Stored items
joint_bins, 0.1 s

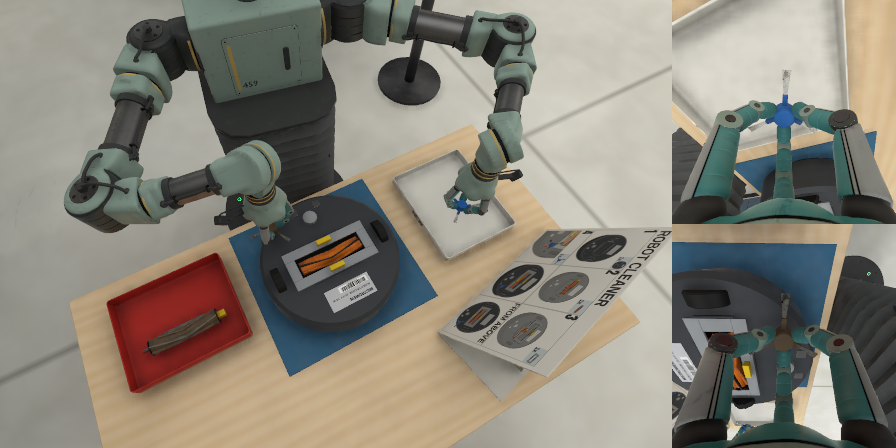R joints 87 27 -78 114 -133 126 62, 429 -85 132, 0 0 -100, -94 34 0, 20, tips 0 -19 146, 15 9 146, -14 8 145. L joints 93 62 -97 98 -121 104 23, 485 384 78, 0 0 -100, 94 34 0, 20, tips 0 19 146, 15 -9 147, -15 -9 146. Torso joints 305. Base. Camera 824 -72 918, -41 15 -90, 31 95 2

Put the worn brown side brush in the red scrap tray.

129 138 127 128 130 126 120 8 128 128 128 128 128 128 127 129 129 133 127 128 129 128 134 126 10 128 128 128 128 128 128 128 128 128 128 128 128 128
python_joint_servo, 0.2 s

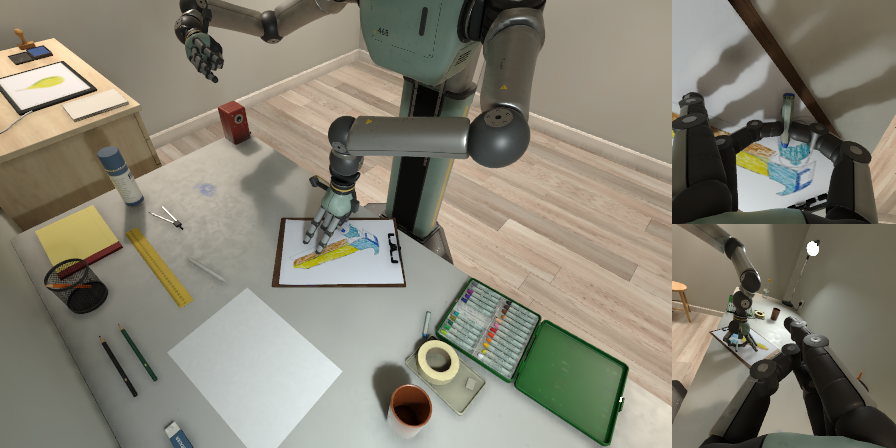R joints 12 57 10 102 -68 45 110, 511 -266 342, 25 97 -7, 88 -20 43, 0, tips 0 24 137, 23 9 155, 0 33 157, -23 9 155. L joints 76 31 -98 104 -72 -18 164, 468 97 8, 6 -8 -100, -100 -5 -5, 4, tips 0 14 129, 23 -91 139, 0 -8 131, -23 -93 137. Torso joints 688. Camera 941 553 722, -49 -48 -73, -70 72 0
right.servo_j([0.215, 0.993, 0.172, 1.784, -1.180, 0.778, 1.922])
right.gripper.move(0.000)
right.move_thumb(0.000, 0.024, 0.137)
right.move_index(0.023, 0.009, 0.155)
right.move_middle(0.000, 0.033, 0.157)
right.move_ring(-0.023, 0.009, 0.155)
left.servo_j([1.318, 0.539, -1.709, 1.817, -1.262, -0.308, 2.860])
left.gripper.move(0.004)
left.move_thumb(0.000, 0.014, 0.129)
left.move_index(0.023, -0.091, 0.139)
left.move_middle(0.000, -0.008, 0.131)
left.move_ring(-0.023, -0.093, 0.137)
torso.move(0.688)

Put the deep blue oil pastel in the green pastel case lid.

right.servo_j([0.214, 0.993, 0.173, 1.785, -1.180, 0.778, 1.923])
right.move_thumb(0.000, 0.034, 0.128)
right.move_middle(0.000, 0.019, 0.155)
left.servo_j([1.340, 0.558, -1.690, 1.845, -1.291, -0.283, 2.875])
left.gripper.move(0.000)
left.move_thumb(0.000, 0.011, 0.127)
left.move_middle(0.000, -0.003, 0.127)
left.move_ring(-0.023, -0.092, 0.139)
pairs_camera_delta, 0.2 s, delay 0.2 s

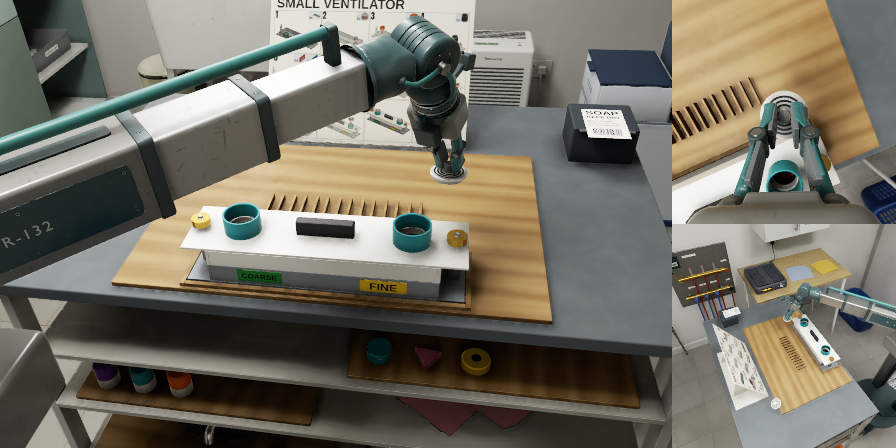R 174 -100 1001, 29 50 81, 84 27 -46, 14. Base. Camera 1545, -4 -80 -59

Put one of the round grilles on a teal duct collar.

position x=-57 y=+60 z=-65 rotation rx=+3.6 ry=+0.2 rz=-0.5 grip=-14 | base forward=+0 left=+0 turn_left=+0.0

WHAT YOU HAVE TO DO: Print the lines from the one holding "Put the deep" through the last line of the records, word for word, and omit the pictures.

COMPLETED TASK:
Put the deep blue oil pastel in the green pastel case lid.

right.servo_j([0.214, 0.993, 0.173, 1.785, -1.180, 0.778, 1.923])
right.move_thumb(0.000, 0.034, 0.128)
right.move_middle(0.000, 0.019, 0.155)
left.servo_j([1.340, 0.558, -1.690, 1.845, -1.291, -0.283, 2.875])
left.gripper.move(0.000)
left.move_thumb(0.000, 0.011, 0.127)
left.move_middle(0.000, -0.003, 0.127)
left.move_ring(-0.023, -0.092, 0.139)
pairs_camera_delta, 0.2 s, delay 0.2 s

R 174 -100 1001, 29 50 81, 84 27 -46, 14. Base. Camera 1545, -4 -80 -59

Put one of the round grilles on a teal duct collar.

position x=-57 y=+60 z=-65 rotation rx=+3.6 ry=+0.2 rz=-0.5 grip=-14 | base forward=+0 left=+0 turn_left=+0.0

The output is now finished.